Former Astronauts Reflect on Historic First Moon Landing

Former Astronauts Reflect on Historic First Moon Landing

America to the Moon’ Part 9 – Men on the Moon

By Bob Granath

“Tranquility Base here, the Eagle has landed!”

With these words, American astronaut Neil Armstrong announced that he and Buzz Aldrin had become the first persons to travel to and land on another celestial world — 50 years ago.

Apollo 11 lifts off from the Kennedy Space Center on July 16, 1969. This double exposure to include the American flag was taken as the Saturn V launch vehicle flies toward space. The vapor that circles the rocket near its center is caused by the difference in temperature between the super-cold propellants and the atmosphere.
Apollo 11 lifts off from the Kennedy Space Center on July 16, 1969. This double exposure to include the American flag was taken as the Saturn V launch vehicle flies toward space. The vapor that circles the rocket near its center is caused by the difference in temperature between the super-cold propellants and the atmosphere. Photo credit: NASA

One of humankind’s greatest achievements, the Apollo 11 mission began with the July 16, 1969, liftoff of a Saturn V rocket from NASA’s Kennedy Space Center and set the stage for the historic lunar landing.

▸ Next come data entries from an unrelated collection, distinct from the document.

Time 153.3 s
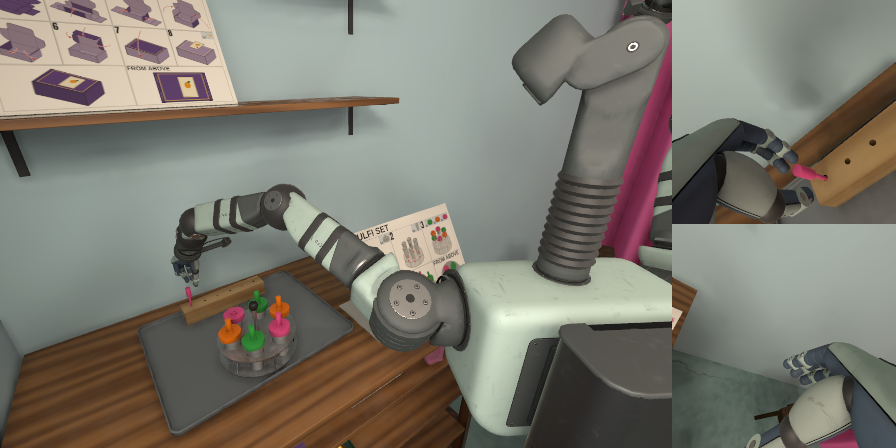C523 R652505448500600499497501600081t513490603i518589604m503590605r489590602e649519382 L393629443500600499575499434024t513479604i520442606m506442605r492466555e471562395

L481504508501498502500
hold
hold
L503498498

Following a July 21, 2014 ceremony to rename the Florida spaceport’s Operations and Checkout Building, or O&C, in honor of Armstrong, space center employees had an opportunity to hear from Apollo 11 crewmembers Mike Collins and Aldrin, along with then NASA Administrator Charlie Bolden and Kennedy Director Bob Cabana. They also were joined by former Gemini and Apollo astronaut Jim Lovell. The O&C is where Apollo spacecraft were prepared for flight and where the agency’s Orion capsule is being processed for future missions to the Moon and Mars.

As his fellow Apollo 11 crewmembers explored the lunar surface, Collins orbited the Moon in the command module. Commenting on the global impact of the first lunar landing, Collins recalled that he, Armstrong and Aldrin made an extensive trip around the world following the mission. The reactions of some were unexpected.

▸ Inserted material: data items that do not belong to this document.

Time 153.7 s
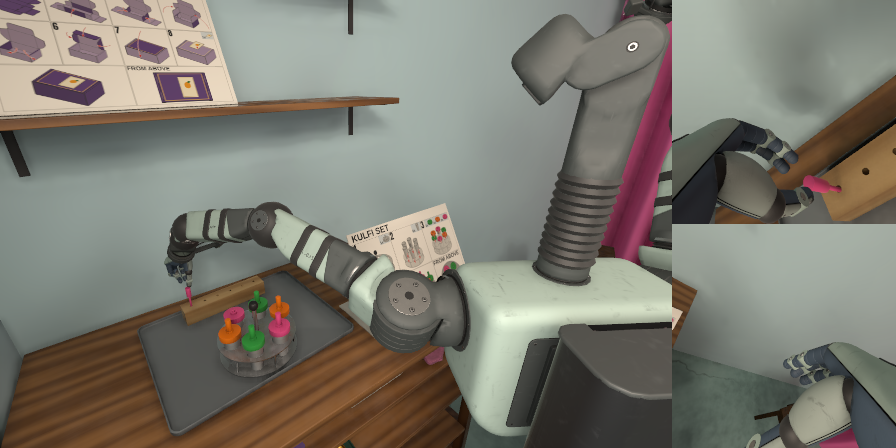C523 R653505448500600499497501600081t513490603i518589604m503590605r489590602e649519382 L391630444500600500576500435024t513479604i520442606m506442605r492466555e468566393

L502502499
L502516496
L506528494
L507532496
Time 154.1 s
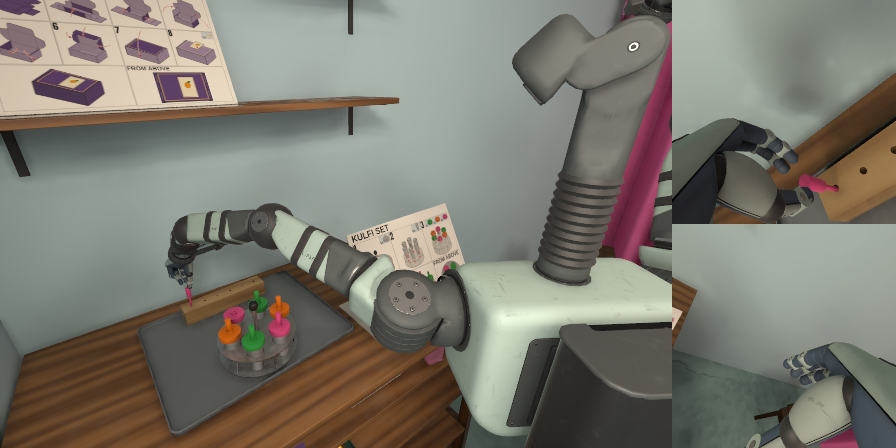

Apollo astronauts participate in a July 21, 2014 panel discussion held for employees at NASA's Kennedy Space Center. From left are center director Bob Cabana, Apollo 8 and Apollo 13 crew member Jim Lovell, Apollo 11 moonwalker Buzz Aldrin, Apollo 11 command module pilot Mike Collins and NASA Administrator Charles Bolden. Cabana and Bolden, both shuttle astronauts, posed the questions to which the panel members responded.
Apollo astronauts participate in a July 21, 2014 panel discussion held for employees at NASA’s Kennedy Space Center. From left are center director Bob Cabana, Apollo 8 and Apollo 13 crew member Jim Lovell, Apollo 11 moonwalker Buzz Aldrin, Apollo 11 command module pilot Mike Collins and NASA Administrator Charles Bolden. Cabana and Bolden, both Space Shuttle astronauts, posed the questions to the others. Photo credit: NASA/Kim Shiflett

“The thing that really surprised me was that everywhere we went people didn’t say, ‘Well you Americans finally did it,'” he said. “They said, ‘We did it.’ All of us together, we did it. It was a wonderful sensation.”

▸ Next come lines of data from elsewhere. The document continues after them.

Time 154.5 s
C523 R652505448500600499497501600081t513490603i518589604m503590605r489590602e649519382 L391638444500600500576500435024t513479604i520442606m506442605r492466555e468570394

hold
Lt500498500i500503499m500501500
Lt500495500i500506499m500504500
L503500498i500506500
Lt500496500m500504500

“The Eagle has wings,” said Neil Armstrong after the Apollo 11 lunar module separated from the command module, Columbia.
“The Eagle has wings,” said Neil Armstrong after the Apollo 11 lunar module separated from the command module, Columbia. Photo credit: NASA/Mike Collins

Lovell agreed, explaining his reaction after Apollo 11 returned to Earth.

“We did it,” he said. “We actually put people on the surface of the Moon.”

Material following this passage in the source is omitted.